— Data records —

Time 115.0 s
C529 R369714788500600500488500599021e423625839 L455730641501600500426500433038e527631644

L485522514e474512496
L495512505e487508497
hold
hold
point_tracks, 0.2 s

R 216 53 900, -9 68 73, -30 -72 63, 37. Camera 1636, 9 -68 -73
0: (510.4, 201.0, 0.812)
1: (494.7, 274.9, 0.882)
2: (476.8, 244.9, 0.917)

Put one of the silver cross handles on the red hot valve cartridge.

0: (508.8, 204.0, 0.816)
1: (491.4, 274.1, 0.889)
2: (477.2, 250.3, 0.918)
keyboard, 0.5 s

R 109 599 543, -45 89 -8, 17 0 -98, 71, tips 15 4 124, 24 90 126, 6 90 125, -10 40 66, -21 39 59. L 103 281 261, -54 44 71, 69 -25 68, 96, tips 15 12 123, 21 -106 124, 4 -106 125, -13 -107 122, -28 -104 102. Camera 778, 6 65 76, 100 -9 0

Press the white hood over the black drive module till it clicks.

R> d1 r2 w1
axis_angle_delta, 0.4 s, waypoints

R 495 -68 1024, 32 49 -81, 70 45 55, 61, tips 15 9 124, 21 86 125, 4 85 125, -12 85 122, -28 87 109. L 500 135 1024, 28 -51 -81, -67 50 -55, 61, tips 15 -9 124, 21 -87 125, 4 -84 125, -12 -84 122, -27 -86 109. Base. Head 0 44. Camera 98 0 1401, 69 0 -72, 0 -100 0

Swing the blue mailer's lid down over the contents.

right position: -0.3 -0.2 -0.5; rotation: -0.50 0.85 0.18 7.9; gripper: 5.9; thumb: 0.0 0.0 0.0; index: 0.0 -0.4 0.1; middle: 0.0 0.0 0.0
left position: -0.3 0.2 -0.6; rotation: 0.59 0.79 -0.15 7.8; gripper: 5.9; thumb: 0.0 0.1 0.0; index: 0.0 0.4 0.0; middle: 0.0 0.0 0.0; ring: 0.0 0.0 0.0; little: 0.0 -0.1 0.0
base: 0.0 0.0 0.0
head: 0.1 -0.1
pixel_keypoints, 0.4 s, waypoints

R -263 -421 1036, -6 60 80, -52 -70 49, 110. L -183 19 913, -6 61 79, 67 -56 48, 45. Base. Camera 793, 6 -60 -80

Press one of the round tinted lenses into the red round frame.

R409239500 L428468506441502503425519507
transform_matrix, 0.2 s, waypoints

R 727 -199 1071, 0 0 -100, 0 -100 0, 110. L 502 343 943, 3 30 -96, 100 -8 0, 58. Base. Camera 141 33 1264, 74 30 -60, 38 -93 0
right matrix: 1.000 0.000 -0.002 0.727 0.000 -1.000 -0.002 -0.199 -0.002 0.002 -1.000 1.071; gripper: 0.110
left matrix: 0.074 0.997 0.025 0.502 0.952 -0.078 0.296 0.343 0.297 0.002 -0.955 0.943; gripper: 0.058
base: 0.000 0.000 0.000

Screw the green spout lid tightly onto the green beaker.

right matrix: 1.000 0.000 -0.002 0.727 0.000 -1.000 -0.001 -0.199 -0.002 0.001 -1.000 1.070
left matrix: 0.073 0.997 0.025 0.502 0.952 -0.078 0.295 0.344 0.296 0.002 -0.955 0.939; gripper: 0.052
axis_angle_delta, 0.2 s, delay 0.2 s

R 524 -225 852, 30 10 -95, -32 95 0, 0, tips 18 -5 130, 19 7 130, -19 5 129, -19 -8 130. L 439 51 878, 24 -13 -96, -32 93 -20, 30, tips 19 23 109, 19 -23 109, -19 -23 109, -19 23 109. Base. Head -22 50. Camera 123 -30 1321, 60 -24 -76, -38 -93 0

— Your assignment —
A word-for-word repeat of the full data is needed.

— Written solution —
Time 115.0 s
C529 R369714788500600500488500599021e423625839 L455730641501600500426500433038e527631644

L485522514e474512496
L495512505e487508497
hold
hold
point_tracks, 0.2 s

R 216 53 900, -9 68 73, -30 -72 63, 37. Camera 1636, 9 -68 -73
0: (510.4, 201.0, 0.812)
1: (494.7, 274.9, 0.882)
2: (476.8, 244.9, 0.917)

Put one of the silver cross handles on the red hot valve cartridge.

0: (508.8, 204.0, 0.816)
1: (491.4, 274.1, 0.889)
2: (477.2, 250.3, 0.918)
keyboard, 0.5 s

R 109 599 543, -45 89 -8, 17 0 -98, 71, tips 15 4 124, 24 90 126, 6 90 125, -10 40 66, -21 39 59. L 103 281 261, -54 44 71, 69 -25 68, 96, tips 15 12 123, 21 -106 124, 4 -106 125, -13 -107 122, -28 -104 102. Camera 778, 6 65 76, 100 -9 0

Press the white hood over the black drive module till it clicks.

R> d1 r2 w1
axis_angle_delta, 0.4 s, waypoints

R 495 -68 1024, 32 49 -81, 70 45 55, 61, tips 15 9 124, 21 86 125, 4 85 125, -12 85 122, -28 87 109. L 500 135 1024, 28 -51 -81, -67 50 -55, 61, tips 15 -9 124, 21 -87 125, 4 -84 125, -12 -84 122, -27 -86 109. Base. Head 0 44. Camera 98 0 1401, 69 0 -72, 0 -100 0

Swing the blue mailer's lid down over the contents.

right position: -0.3 -0.2 -0.5; rotation: -0.50 0.85 0.18 7.9; gripper: 5.9; thumb: 0.0 0.0 0.0; index: 0.0 -0.4 0.1; middle: 0.0 0.0 0.0
left position: -0.3 0.2 -0.6; rotation: 0.59 0.79 -0.15 7.8; gripper: 5.9; thumb: 0.0 0.1 0.0; index: 0.0 0.4 0.0; middle: 0.0 0.0 0.0; ring: 0.0 0.0 0.0; little: 0.0 -0.1 0.0
base: 0.0 0.0 0.0
head: 0.1 -0.1
pixel_keypoints, 0.4 s, waypoints

R -263 -421 1036, -6 60 80, -52 -70 49, 110. L -183 19 913, -6 61 79, 67 -56 48, 45. Base. Camera 793, 6 -60 -80

Press one of the round tinted lenses into the red round frame.

R409239500 L428468506441502503425519507
transform_matrix, 0.2 s, waypoints

R 727 -199 1071, 0 0 -100, 0 -100 0, 110. L 502 343 943, 3 30 -96, 100 -8 0, 58. Base. Camera 141 33 1264, 74 30 -60, 38 -93 0
right matrix: 1.000 0.000 -0.002 0.727 0.000 -1.000 -0.002 -0.199 -0.002 0.002 -1.000 1.071; gripper: 0.110
left matrix: 0.074 0.997 0.025 0.502 0.952 -0.078 0.296 0.343 0.297 0.002 -0.955 0.943; gripper: 0.058
base: 0.000 0.000 0.000

Screw the green spout lid tightly onto the green beaker.

right matrix: 1.000 0.000 -0.002 0.727 0.000 -1.000 -0.001 -0.199 -0.002 0.001 -1.000 1.070
left matrix: 0.073 0.997 0.025 0.502 0.952 -0.078 0.295 0.344 0.296 0.002 -0.955 0.939; gripper: 0.052
axis_angle_delta, 0.2 s, delay 0.2 s

R 524 -225 852, 30 10 -95, -32 95 0, 0, tips 18 -5 130, 19 7 130, -19 5 129, -19 -8 130. L 439 51 878, 24 -13 -96, -32 93 -20, 30, tips 19 23 109, 19 -23 109, -19 -23 109, -19 23 109. Base. Head -22 50. Camera 123 -30 1321, 60 -24 -76, -38 -93 0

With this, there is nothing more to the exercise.